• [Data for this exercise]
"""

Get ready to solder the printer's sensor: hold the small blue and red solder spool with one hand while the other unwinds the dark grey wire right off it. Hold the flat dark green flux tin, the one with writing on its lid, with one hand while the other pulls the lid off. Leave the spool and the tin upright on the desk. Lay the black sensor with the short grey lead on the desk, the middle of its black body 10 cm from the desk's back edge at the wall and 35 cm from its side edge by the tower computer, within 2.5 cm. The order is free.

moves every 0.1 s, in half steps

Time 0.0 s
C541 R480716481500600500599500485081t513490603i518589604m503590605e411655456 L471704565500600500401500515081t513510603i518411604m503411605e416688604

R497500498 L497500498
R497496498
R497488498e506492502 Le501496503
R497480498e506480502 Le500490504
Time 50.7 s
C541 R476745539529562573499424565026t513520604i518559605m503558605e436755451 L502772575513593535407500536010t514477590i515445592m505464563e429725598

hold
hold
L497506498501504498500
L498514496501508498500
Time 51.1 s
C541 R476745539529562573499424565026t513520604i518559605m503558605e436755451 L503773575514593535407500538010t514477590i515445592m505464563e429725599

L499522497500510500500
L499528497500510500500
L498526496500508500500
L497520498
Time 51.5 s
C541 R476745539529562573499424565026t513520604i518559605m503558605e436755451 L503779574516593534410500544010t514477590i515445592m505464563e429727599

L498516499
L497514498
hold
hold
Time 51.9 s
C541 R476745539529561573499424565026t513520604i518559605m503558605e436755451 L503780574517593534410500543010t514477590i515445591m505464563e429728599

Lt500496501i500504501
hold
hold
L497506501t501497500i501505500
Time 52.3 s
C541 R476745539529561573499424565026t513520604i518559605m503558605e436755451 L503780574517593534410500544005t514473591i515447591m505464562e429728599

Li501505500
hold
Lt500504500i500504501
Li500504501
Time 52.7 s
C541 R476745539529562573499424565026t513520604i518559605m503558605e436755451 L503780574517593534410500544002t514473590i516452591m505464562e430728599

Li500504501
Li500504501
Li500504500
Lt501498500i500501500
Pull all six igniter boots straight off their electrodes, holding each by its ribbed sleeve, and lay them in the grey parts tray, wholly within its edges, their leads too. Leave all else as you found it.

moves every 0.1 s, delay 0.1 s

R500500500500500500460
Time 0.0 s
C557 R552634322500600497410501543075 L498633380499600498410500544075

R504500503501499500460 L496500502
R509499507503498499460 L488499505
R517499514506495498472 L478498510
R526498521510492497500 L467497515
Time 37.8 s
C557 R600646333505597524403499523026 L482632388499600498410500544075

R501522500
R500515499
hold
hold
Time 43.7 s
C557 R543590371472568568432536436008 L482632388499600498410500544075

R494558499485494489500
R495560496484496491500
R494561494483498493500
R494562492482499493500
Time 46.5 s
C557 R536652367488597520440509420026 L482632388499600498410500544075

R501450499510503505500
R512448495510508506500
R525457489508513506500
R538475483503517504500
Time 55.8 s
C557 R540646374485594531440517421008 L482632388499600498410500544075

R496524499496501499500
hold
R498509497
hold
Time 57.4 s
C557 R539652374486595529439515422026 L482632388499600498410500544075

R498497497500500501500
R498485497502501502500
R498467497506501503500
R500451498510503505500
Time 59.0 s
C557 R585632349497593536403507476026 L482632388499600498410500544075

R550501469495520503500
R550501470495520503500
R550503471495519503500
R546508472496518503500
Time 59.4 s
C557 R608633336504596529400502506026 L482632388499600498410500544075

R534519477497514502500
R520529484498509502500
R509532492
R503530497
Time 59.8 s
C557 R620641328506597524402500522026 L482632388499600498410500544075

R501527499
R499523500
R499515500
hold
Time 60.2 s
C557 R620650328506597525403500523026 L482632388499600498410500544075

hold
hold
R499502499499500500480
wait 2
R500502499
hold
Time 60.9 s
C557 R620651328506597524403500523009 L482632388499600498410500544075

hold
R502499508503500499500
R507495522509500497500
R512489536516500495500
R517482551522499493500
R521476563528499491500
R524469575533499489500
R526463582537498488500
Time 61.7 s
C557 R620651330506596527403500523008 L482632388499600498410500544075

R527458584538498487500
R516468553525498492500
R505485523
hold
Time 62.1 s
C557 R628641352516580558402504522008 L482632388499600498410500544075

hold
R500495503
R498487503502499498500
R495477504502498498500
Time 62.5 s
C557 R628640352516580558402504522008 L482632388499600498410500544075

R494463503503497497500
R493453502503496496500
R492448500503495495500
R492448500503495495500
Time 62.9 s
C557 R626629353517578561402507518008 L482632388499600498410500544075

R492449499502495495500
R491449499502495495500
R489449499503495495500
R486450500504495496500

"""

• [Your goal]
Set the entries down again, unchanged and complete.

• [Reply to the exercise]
Get ready to solder the printer's sensor: hold the small blue and red solder spool with one hand while the other unwinds the dark grey wire right off it. Hold the flat dark green flux tin, the one with writing on its lid, with one hand while the other pulls the lid off. Leave the spool and the tin upright on the desk. Lay the black sensor with the short grey lead on the desk, the middle of its black body 10 cm from the desk's back edge at the wall and 35 cm from its side edge by the tower computer, within 2.5 cm. The order is free.

moves every 0.1 s, in half steps

Time 0.0 s
C541 R480716481500600500599500485081t513490603i518589604m503590605e411655456 L471704565500600500401500515081t513510603i518411604m503411605e416688604

R497500498 L497500498
R497496498
R497488498e506492502 Le501496503
R497480498e506480502 Le500490504
Time 50.7 s
C541 R476745539529562573499424565026t513520604i518559605m503558605e436755451 L502772575513593535407500536010t514477590i515445592m505464563e429725598

hold
hold
L497506498501504498500
L498514496501508498500
Time 51.1 s
C541 R476745539529562573499424565026t513520604i518559605m503558605e436755451 L503773575514593535407500538010t514477590i515445592m505464563e429725599

L499522497500510500500
L499528497500510500500
L498526496500508500500
L497520498
Time 51.5 s
C541 R476745539529562573499424565026t513520604i518559605m503558605e436755451 L503779574516593534410500544010t514477590i515445592m505464563e429727599

L498516499
L497514498
hold
hold
Time 51.9 s
C541 R476745539529561573499424565026t513520604i518559605m503558605e436755451 L503780574517593534410500543010t514477590i515445591m505464563e429728599

Lt500496501i500504501
hold
hold
L497506501t501497500i501505500
Time 52.3 s
C541 R476745539529561573499424565026t513520604i518559605m503558605e436755451 L503780574517593534410500544005t514473591i515447591m505464562e429728599

Li501505500
hold
Lt500504500i500504501
Li500504501
Time 52.7 s
C541 R476745539529562573499424565026t513520604i518559605m503558605e436755451 L503780574517593534410500544002t514473590i516452591m505464562e430728599

Li500504501
Li500504501
Li500504500
Lt501498500i500501500
Pull all six igniter boots straight off their electrodes, holding each by its ribbed sleeve, and lay them in the grey parts tray, wholly within its edges, their leads too. Leave all else as you found it.

moves every 0.1 s, delay 0.1 s

R500500500500500500460
Time 0.0 s
C557 R552634322500600497410501543075 L498633380499600498410500544075

R504500503501499500460 L496500502
R509499507503498499460 L488499505
R517499514506495498472 L478498510
R526498521510492497500 L467497515
Time 37.8 s
C557 R600646333505597524403499523026 L482632388499600498410500544075

R501522500
R500515499
hold
hold
Time 43.7 s
C557 R543590371472568568432536436008 L482632388499600498410500544075

R494558499485494489500
R495560496484496491500
R494561494483498493500
R494562492482499493500
Time 46.5 s
C557 R536652367488597520440509420026 L482632388499600498410500544075

R501450499510503505500
R512448495510508506500
R525457489508513506500
R538475483503517504500
Time 55.8 s
C557 R540646374485594531440517421008 L482632388499600498410500544075

R496524499496501499500
hold
R498509497
hold
Time 57.4 s
C557 R539652374486595529439515422026 L482632388499600498410500544075

R498497497500500501500
R498485497502501502500
R498467497506501503500
R500451498510503505500
Time 59.0 s
C557 R585632349497593536403507476026 L482632388499600498410500544075

R550501469495520503500
R550501470495520503500
R550503471495519503500
R546508472496518503500
Time 59.4 s
C557 R608633336504596529400502506026 L482632388499600498410500544075

R534519477497514502500
R520529484498509502500
R509532492
R503530497
Time 59.8 s
C557 R620641328506597524402500522026 L482632388499600498410500544075

R501527499
R499523500
R499515500
hold
Time 60.2 s
C557 R620650328506597525403500523026 L482632388499600498410500544075

hold
hold
R499502499499500500480
wait 2
R500502499
hold
Time 60.9 s
C557 R620651328506597524403500523009 L482632388499600498410500544075

hold
R502499508503500499500
R507495522509500497500
R512489536516500495500
R517482551522499493500
R521476563528499491500
R524469575533499489500
R526463582537498488500
Time 61.7 s
C557 R620651330506596527403500523008 L482632388499600498410500544075

R527458584538498487500
R516468553525498492500
R505485523
hold
Time 62.1 s
C557 R628641352516580558402504522008 L482632388499600498410500544075

hold
R500495503
R498487503502499498500
R495477504502498498500
Time 62.5 s
C557 R628640352516580558402504522008 L482632388499600498410500544075

R494463503503497497500
R493453502503496496500
R492448500503495495500
R492448500503495495500
Time 62.9 s
C557 R626629353517578561402507518008 L482632388499600498410500544075

R492449499502495495500
R491449499502495495500
R489449499503495495500
R486450500504495496500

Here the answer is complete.